We want to find an expression for the variance: \[ \begin{aligned} \mathrm{Var}(\hat{\theta}) &= \mathrm{Var}\Bigg( 2 \cdot \frac{1}{n} \sum_{i=1}^{n} X_i \Bigg) \\[2pt] &= \frac{4}{n^2} \, \mathrm{Var}\Bigg( \sum_{i=1}^{n} X_i \Bigg) \quad \text{(using } \mathrm{Var}(cX) = c^2 \mathrm{Var}(X) \text{)} \\[2pt] &= \frac{4}{n^2} \sum_{i=1}^{n} \mathrm{Var}(X_i) \quad \text{(variance of sum = sum of variances for i.i.d.)} \\[2pt] &= \frac{4}{n^2} \sum_{i=1}^{n} \frac{\theta^2}{12} \quad \text{(variance of a uniform distribution)} \\[2pt] &= \frac{4}{n^2} \cdot n \cdot \frac{\theta^2}{12} \\[2pt] &= \frac{\theta^2}{3n} \end{aligned} \]
This makes intuitive sense. As the distribution gets wider, the variance gets wider.

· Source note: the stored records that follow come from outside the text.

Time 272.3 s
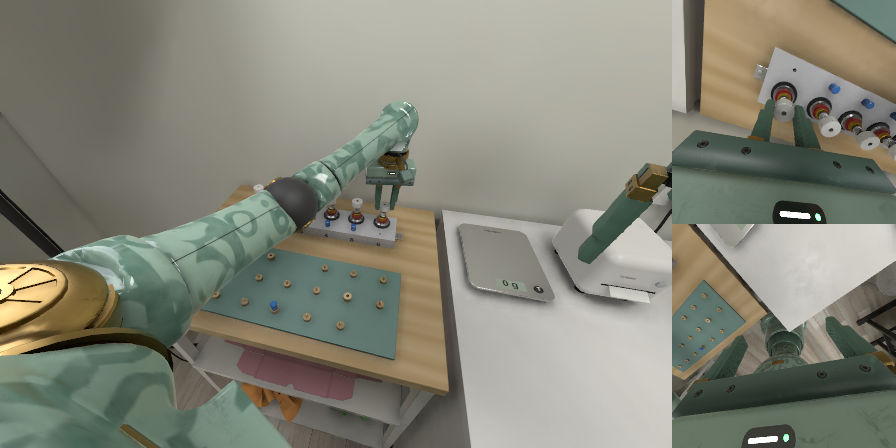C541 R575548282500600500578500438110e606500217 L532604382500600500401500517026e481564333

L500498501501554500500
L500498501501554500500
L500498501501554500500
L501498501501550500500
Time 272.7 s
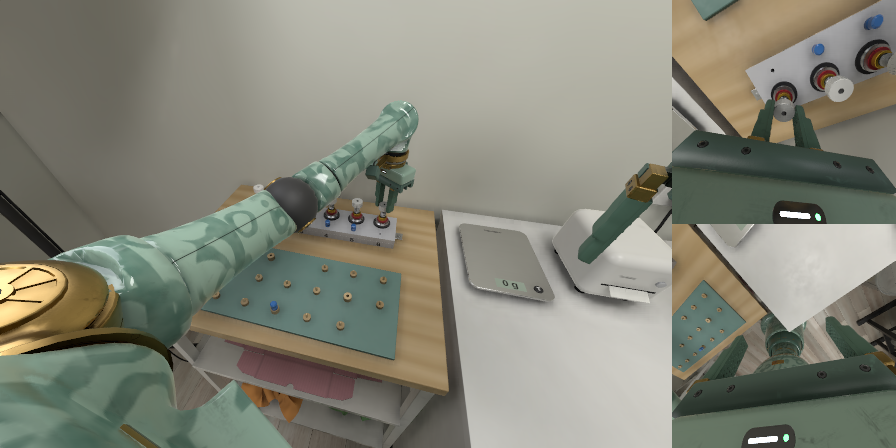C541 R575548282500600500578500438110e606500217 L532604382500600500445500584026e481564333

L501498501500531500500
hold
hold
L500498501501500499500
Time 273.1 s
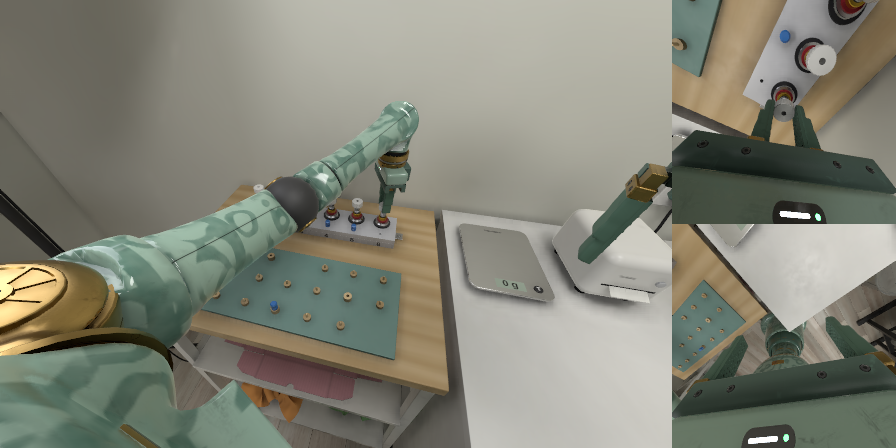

As the number of samples increases, the variance decreases, i.e. we get a more certain estimate.
7.3. Variance of the MoM Estimator of a Normal Distribution
Recall that \[ \hat{\mu} = \bar{X} = \frac{1}{n} \sum_{i=1}^{n} x_i \]
So the variance is: \[ \begin{aligned} \mathrm{Var}(\hat{\mu}) &= \mathrm{Var}\Bigg( \frac{1}{n} \sum_{i=1}^{n} X_i \Bigg) \\[2pt] &= \frac{1}{n^2} \, \mathrm{Var}\Bigg( \sum_{i=1}^{n} X_i \Bigg) \quad \text{(using } \mathrm{Var}(cX) = c^2 \mathrm{Var}(X) \text{)} \\[2pt] &= \frac{1}{n^2} \sum_{i=1}^{n} \mathrm{Var}(X_i) \quad \text{(variance of sum = sum of variances for i.i.d.)} \\[2pt] &= \frac{1}{n^2} \sum_{i=1}^{n} \sigma^2 \quad \text{(variance of a Normal distribution)} \\[2pt] &= \frac{1}{n^2} \cdot n \, \sigma^2 \\[2pt] &= \frac{\sigma^2}{n} \end{aligned} \]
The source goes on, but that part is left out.